After the December 17 attack, a company spokesman told AFP that all five people kidnapped were Indian nationals.
A 2009 amnesty deal with rebel groups in the Niger Delta significantly reduced such kidnappings, but they still occur both onshore and in the Gulf of Guinea, which includes the waters off Benin and Togo, as well as Nigeria.
Noel Choong, head of the International Maritime Bureau’s piracy reporting centre in Kuala Lumpur, told AFP last month that there were 51 kidnappings in the gulf in 2012, making it one of the most dangerous areas for seafarers after Somalia.
The IMB has also reported that attacks in west African waters have grown increasingly violent in recent years, with pirates frequently firing on the vessel they seek to board.
The theft of fuel cargo for sale on the region’s lucrative black market is also considered a key motivation for such attacks, aside from ransom payment.
Three Italian sailors seized from a ship in the Niger Delta two days before Christmas were released on January 9.
Nigeria is Africa’s largest oil producer and the continent’s most populous nation with some 160 million people.
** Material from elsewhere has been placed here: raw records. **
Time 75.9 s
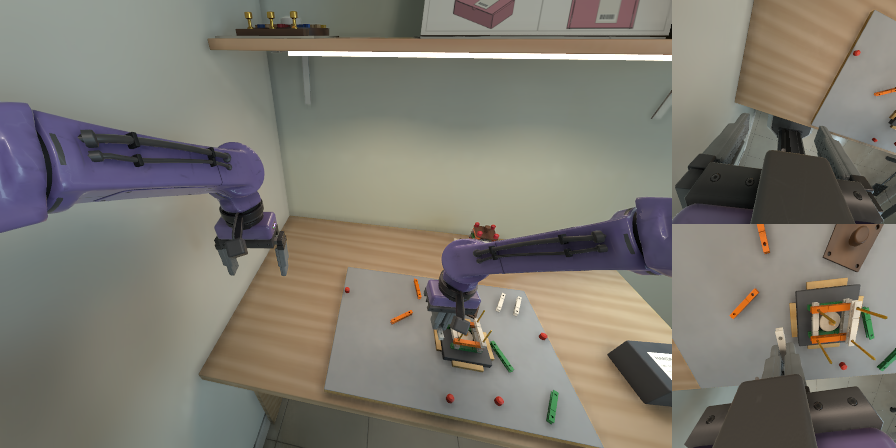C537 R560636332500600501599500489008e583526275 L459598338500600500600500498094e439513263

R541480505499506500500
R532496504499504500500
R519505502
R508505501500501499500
The Niger Delta region remains deeply impoverished despite its oil reserves, with corruption rampant.
Violent abductions have also occurred in the north of the country, but those attacks, blamed on radical Islamist groups, are considered a different phenomenon from the unrest in the Niger Delta.
Islamist extremists are suspected of having abducted British, Italian, German and French hostages.